Conclusion for this group:
These companies combine credible execution pathways with meaningful upside, making them strong candidates for 5×-10× outcomes if commercialization milestones are achieved.
3. Pure-play SMR companies: highest asymmetry
The third category includes smaller, publicly traded or venture-backed companies. These are the highest-risk, highest-reward opportunities.
Oklo Inc.
Oklo focuses on compact microreactors for off-grid applications such as military bases and remote industrial sites. Its decentralized model aligns with emerging distributed energy trends.
NuScale Power
NuScale remains the only company with full U.S. Nuclear Regulatory Commission (NRC) design certification. This regulatory milestone is a significant competitive moat, even though project execution has faced setbacks. Its investment profile is explored in NuScale Power Corporation (SMR): Outlook on Core Growth Engines, Emerging Risks, Bull vs Bear Case, and Long-Term Investor Value (The Finance Compass).
Nano Nuclear Energy
A highly speculative player focused on portable nuclear solutions. The upside is substantial, but so is the uncertainty.
Conclusion for this group:
These companies represent the only realistic path to 10× returns, but with elevated execution and financing risks.

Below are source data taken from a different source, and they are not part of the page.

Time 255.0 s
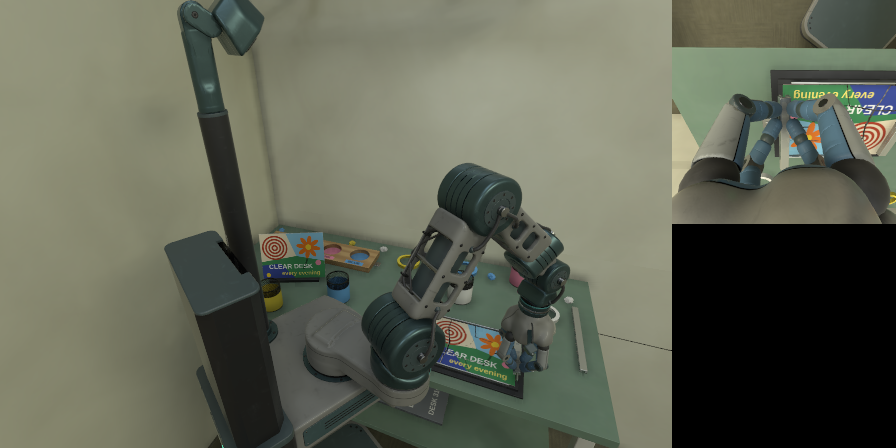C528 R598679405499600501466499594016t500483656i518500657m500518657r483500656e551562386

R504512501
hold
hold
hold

4. The overlooked winners: fuel, uranium, and infrastructure
A critical but often underestimated insight is that reactor developers are only one part of the value chain.
Fuel and enrichment
SMRs require HALEU (high-assay low-enriched uranium), creating a supply bottleneck and potential pricing power.
Uranium producers
If SMRs scale globally, uranium demand will rise structurally.
Utilities adopting SMRs
Utilities provide more stable exposure, as discussed in Constellation Energy Corporation (CEG): Outlook on Core Growth Engines, Emerging Risks, Bull vs Bear Case, and Long-Term Investor Value (The Finance Compass).
5. What actually drives 5-10× returns (2026 – 2035)
Across all categories, the same catalysts determine long-term outcomes:
1. First commercial deployment
The first company to deliver a functioning, grid-connected SMR will unlock global demand.
2. Regulatory approval
Licensing – not technology – is the primary bottleneck.
3. Manufacturing scale
Mass production (factory-built reactors) is essential for cost reduction.
4. AI-driven energy demand
The exponential growth of AI infrastructure – highlighted in NVIDIA’s AI Dominance: A Growth Story with Long-Term Investment Potential (The Finance Compass) – is creating unprecedented electricity demand, positioning SMRs as a baseload solution.
5. Government support
Public funding and policy frameworks remain decisive.
Final conclusion
The SMR sector is transitioning from experimental technology to deployable infrastructure. Unlike previous clean energy cycles, this one is driven by structural demand – AI, electrification, and energy security.
The most likely outcome is a multi-layered ecosystem:
- Large incumbents dominate deployment
- Hybrid players capture scalable market share
- A small number of disruptors generate outsized returns
For investors targeting 5-10× returns by 2035, the key inflection point is clear:
the first successful commercial reactor deployment.
In nuclear energy, that milestone changes everything – once a design is proven, global replication follows, and valuations can reprice dramatically.
*Disclaimer: This content is for informational and educational purposes only and does not constitute financial, investment, or legal advice. Investing in equities, especially in emerging sectors like nuclear energy and SMRs, involves significant risk, including the potential loss of capital. Always conduct your own research or consult a qualified financial advisor before making investment decisions.